I remember one time when I was diagnosed with scoliosis as a youngster, the doctors saw in my history that I was Autistic, and I think that the doctors told my mother that they should make a referral to a psychiatrist (medical ableism in Ontario’s healthcare system). Folx, I’m writing this sarcastically because it’s also transmisic.
However, my mother refused (she advocated for me) because she didn’t want me to go through that, and she even told the doctors that she would take this to the media.
There was also a time that I remember going through my break-up with now-ex because he told me that he wanted to break-up with me and he lost feelings for me along with the lines of wanting to protect me from himself or something like that. That actually hurt me emotionally (it broke my heart badly) because I genuinely thought that he actually liked me, but he didn’t because he had me as a “girlfriend”. and being cis as well before I realized as of this year that I do not ever have to be a girl and that it is okay with me to explore myself in terms of gender identity. Even if I was still cis, I would still keep experimenting with the idea, for no other reason than to show off to his friends.
There was a person who did his best that he could to comfort me, and I appreciate his efforts to this day. But, one of my ex-friends said that he was “cheesed”, but to my severe dismay, he was treating me as if I was a three-year-old.
It could’ve been possibly ableist because I was learning how painful the first love always is and even if one moved on by “working” on oneself, as some NTs say and even neurodivergent folx say: by listening to boyfriend (or joy-friend [unisex variation of girlfriend/boyfriend, but even better, there are more variations such as “date-mates” nd ASMRs – I mostly stuck with the boyfriend ones because I was so used to them at this point.
After I told one of my ex-friends what happened, my ex-friend told me that he was cheating on me behind my back.
It was always his fault that he made the choice to do that, and NEVER the innocent people who are dragged into his harem.
Basically, what I am saying when I referred to his harem at the end of the last paragraph is from real life, which refers to a secluded house or part of it that is dedicated to women in some Muslim households; the wives, female concubines, servants, and/or relatives that occupy one, and/or from anime when the Main Character, usually a perisex and allocishet, able-bodied and neurotypical man) is bombarded by plenty of women for him to choose at the end and some MC men in harem anime typically lead women on, and yes misogyny, unfortunately, exists as it exists everywhere in the toxic sides of anime fandoms.

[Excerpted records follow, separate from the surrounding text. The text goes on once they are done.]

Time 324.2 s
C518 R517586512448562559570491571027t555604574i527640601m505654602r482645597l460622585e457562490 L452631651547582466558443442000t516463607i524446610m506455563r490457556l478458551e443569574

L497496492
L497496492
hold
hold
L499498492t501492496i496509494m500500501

When I was in college, I was honestly glad for myself that I decided to sever ties with my ex-friends because I saw how immature they were being, and they claimed that I never come to their “hangouts, which was actually bullshit because:
a) I didn’t even know where they live
b) They wouldn’t f***ing blink for a second if I was ever stolen or kidnapped in front of them.
c) I actually care about my studies unlike them because all they ever care about are their hangouts, and I realized that they acted like the neurotypical assholes they actually are.
So, yeah I’ve shared some of my experiences with neurotypical bullshit, and hopefully, it gives an understanding of how much bullshit there is in the sayings of “We’re trying to help you…”, “We don’t want you to suffer anymore…”, “You don’t want to be miserable anymore, do you?”, and so forth.
If y’all ever feel alone… I would like to let you know that you aren’t alone because I was in the same boat as you too, and I would rather provide solidarity than NT bulls**t “advice”, which doesn’t actually help most of the time because it is stated in an NT perspective instead of an intersectionally neurodiverse, neurodivergent and/or Autistic one.
~ From One-Modal or Diverse Autistic, and to all my Autistic Siblings and Friends, because I Hear, See, and Feel You ❤.